Poor ventilation is a prime cause of dampness as moisture can build up inside your summer house without an adequate flow of hot and cold air to balance the interior pressure. If you never have the doors and windows open, or your summer house has no air vents, this could cause poor ventilation.
Construction and Materials
Shoddy construction quality with loose joints, cracks, and gaps can all contribute to dampness as the water can easily seep in. If you opt for a cheap summer house that uses poor-quality materials then it is far more likely to get damp as opposed to one of our premium summer house options. The initial cost may be more, but you will save on repairs and maintenance due to repairs from damp problems.
How to Prevent Your Summer House From Getting Damp?
Armed with the knowledge of how dampness occurs you can tackle the issue head-on and make sure your summer house has a range of preventative features such as waterproofing and insulation.
Proper Insulation and Vapor Barriers
I advise only considering a properly insulated summer house. Ideally, it should have insulation on the floor, roof, and walls. This should be adequately thick and is a primary preventative measure against dampness but will also make the summer house habitable all year round – even in the cold winter months.
Ventilation and Air Circulation
Whenever you use your summer house, make sure you open the windows and doors to promote healthy air circulation.
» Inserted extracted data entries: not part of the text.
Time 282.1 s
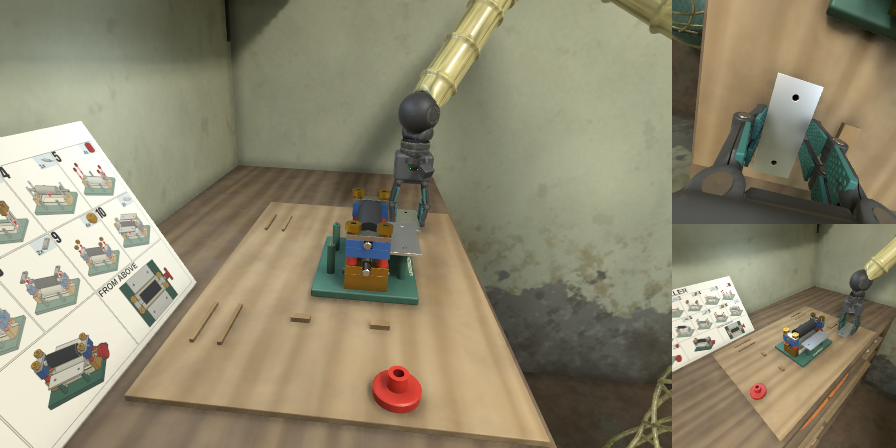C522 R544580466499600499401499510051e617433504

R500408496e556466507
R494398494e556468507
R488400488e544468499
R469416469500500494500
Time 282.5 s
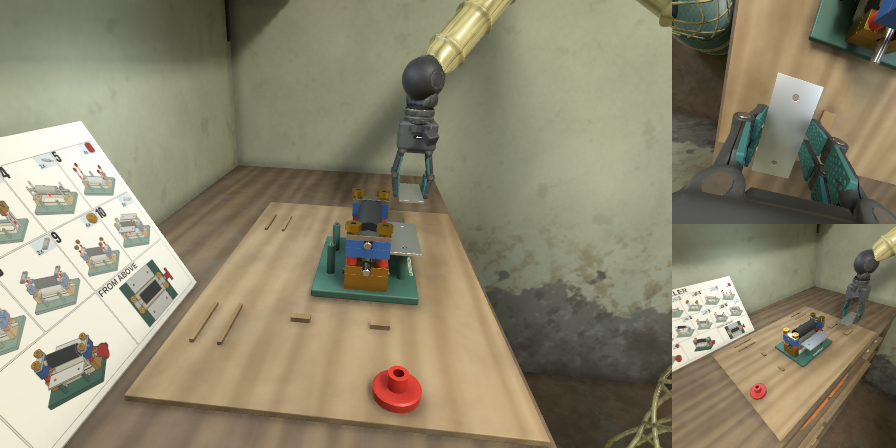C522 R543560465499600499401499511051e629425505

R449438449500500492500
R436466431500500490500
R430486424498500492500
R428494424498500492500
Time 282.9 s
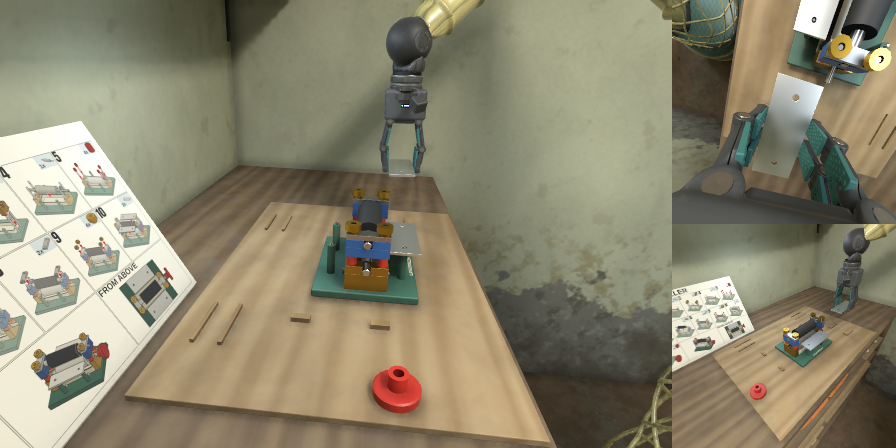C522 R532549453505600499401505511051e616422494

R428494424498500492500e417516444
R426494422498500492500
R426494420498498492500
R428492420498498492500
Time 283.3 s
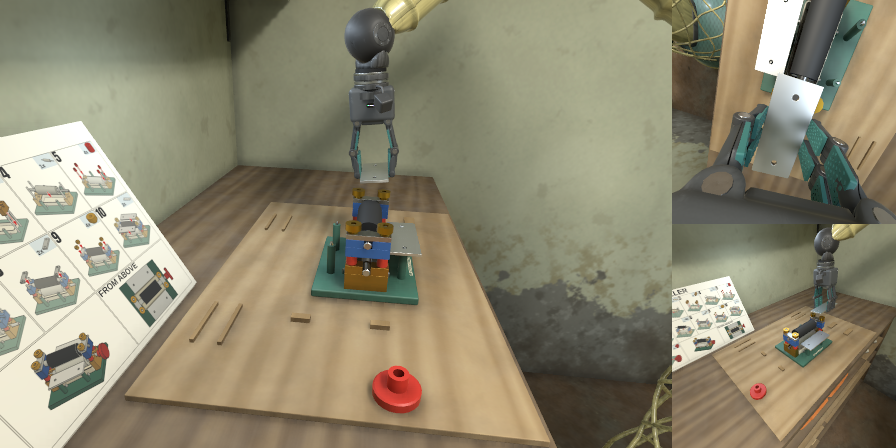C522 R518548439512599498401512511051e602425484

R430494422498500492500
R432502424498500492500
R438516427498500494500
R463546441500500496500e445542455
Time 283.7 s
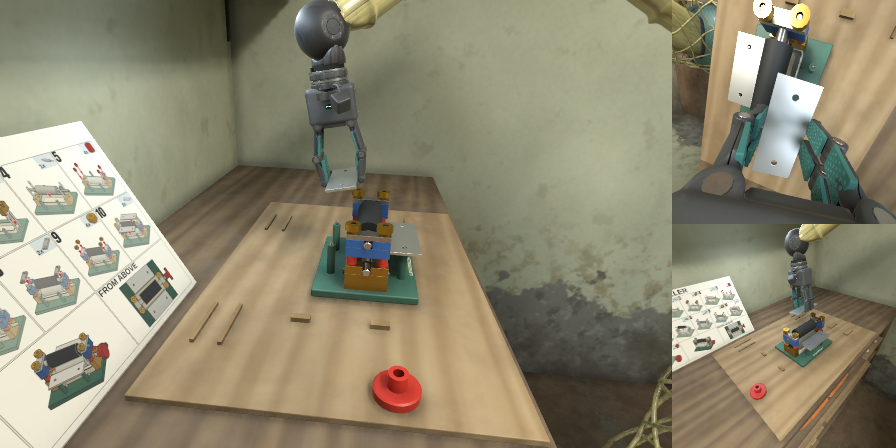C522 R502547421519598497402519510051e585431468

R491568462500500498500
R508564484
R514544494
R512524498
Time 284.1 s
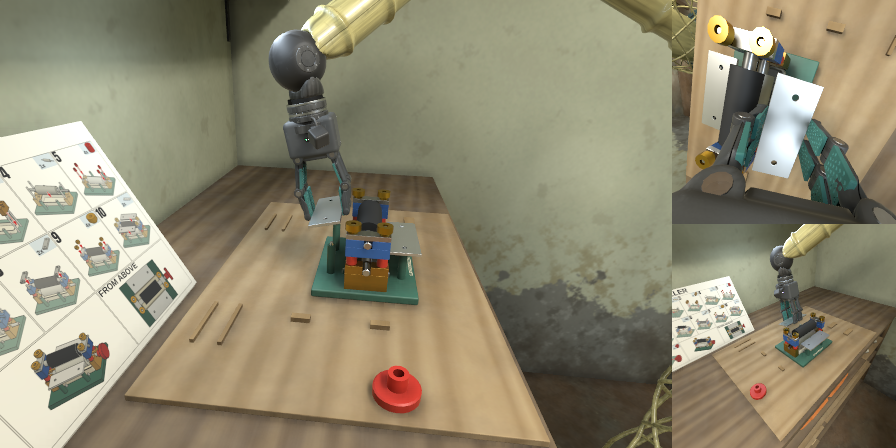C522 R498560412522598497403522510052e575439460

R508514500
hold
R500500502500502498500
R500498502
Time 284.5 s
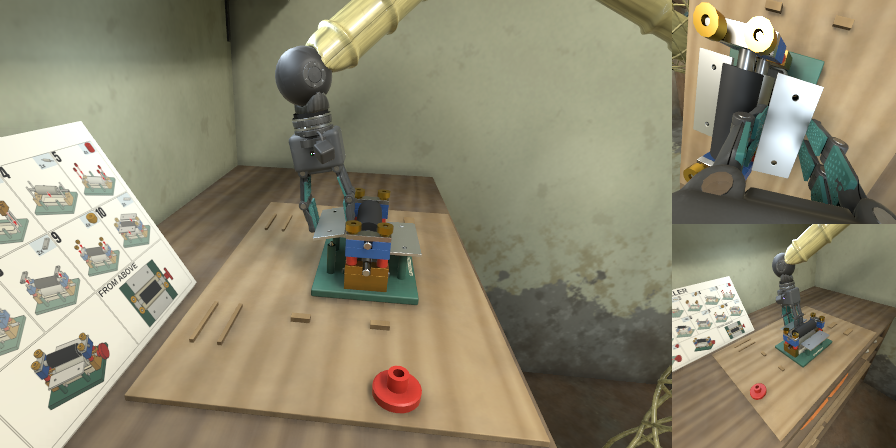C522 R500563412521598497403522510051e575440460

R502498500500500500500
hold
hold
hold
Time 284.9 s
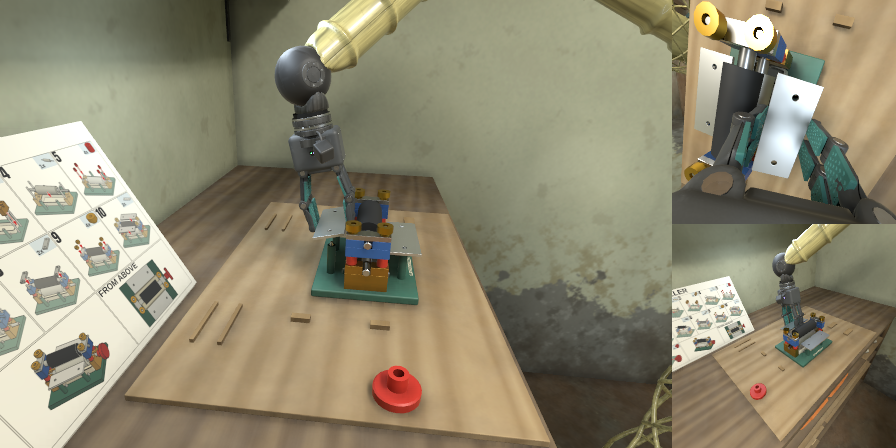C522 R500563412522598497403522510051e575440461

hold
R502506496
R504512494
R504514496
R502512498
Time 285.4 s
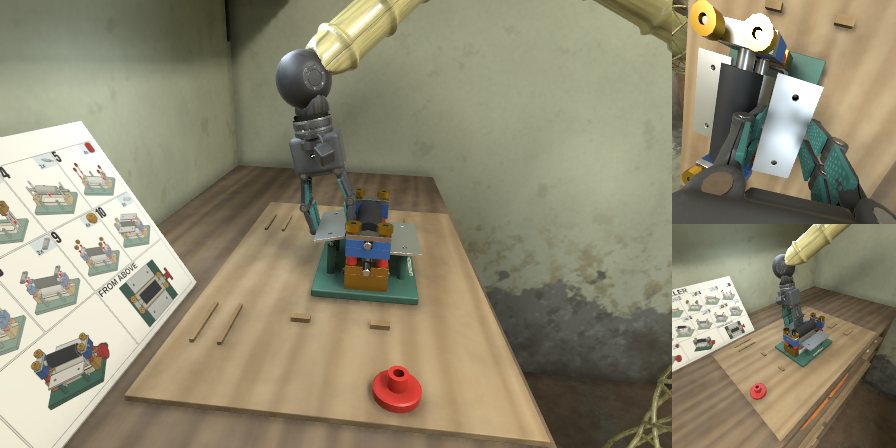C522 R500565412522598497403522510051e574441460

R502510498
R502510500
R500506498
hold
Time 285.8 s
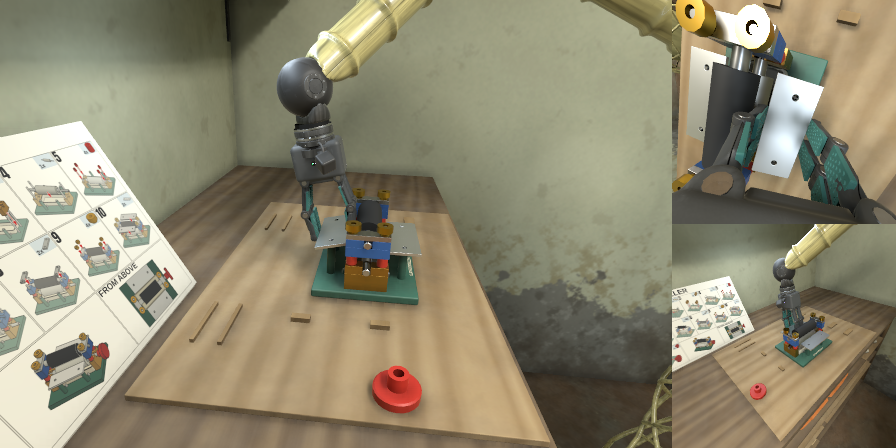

Not only is this good for your breathing, but it helps reduce condensation and the possibility of dampness.
Even if you are not using your summer house on a particular day you should leave the windows on a latch or prop the door open providing the weather is OK.
Ideally, the structure should also have a series of air vents on the external walls to further improve circulation.
Regular Maintenance and Repairs
If you want your summer house to last then you must be willing to look after it and upkeep it. This will mean period repairs such as re-applying stain and waterproof treatment or re-sealing windows and doors for example. This little work will ensure your summer house lasts for decades and doesn’t get damp.
Waterproofing is a simple anti-damp measure too and this can be done in several ways in a summer house. The roof can be made from waterproof materials to make sure that rainwater doesn’t penetrate through. Also, waterproof stain or treatment on the external walls helps protect from rain and dampness.
Choosing Damp-Resistant Materials
Ideally, the cabin should be made from high-quality timber and it should have a damp-resistant ceiling. The external treatment should have damp-resistant qualities and you can even look for damp-proof paint to use on the plastering that goes over the plasterboard and insulation frame.
A Properly Maintained Summer House Shouldn’t Get Damp
As you can see, the key is to get the right summer house with suitable materials and features. Insulation is a must, while other things like waterproofing, proper air circulation and ventilation make a huge difference. Combined together, these features work to prevent dampness and ensure your summer house is always habitable and dry.